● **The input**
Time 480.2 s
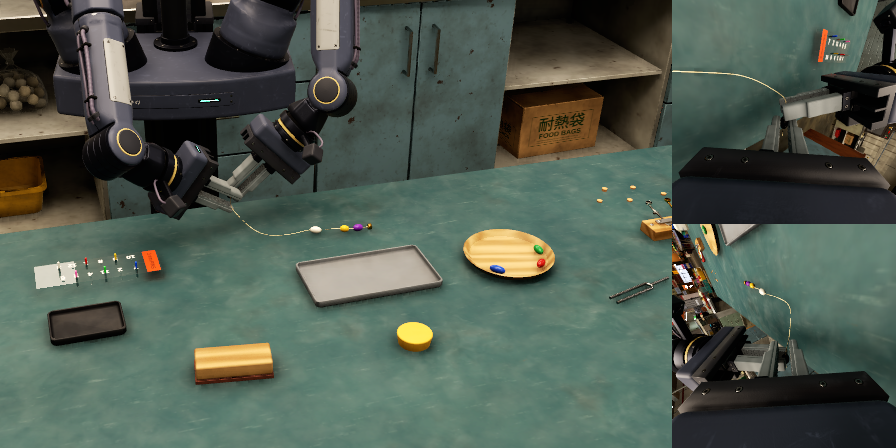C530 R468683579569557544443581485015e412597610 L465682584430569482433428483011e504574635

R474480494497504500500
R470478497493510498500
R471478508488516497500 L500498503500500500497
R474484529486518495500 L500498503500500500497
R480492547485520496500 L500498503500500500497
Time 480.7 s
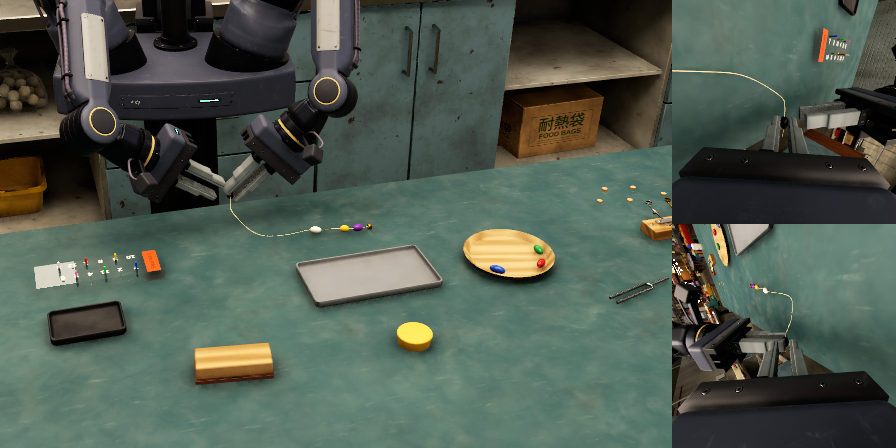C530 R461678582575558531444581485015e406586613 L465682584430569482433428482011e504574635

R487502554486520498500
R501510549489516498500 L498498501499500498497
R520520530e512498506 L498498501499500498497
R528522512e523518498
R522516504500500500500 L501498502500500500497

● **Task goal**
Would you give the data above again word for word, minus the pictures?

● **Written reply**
Time 480.2 s
C530 R468683579569557544443581485015e412597610 L465682584430569482433428483011e504574635

R474480494497504500500
R470478497493510498500
R471478508488516497500 L500498503500500500497
R474484529486518495500 L500498503500500500497
R480492547485520496500 L500498503500500500497
Time 480.7 s
C530 R461678582575558531444581485015e406586613 L465682584430569482433428482011e504574635

R487502554486520498500
R501510549489516498500 L498498501499500498497
R520520530e512498506 L498498501499500498497
R528522512e523518498
R522516504500500500500 L501498502500500500497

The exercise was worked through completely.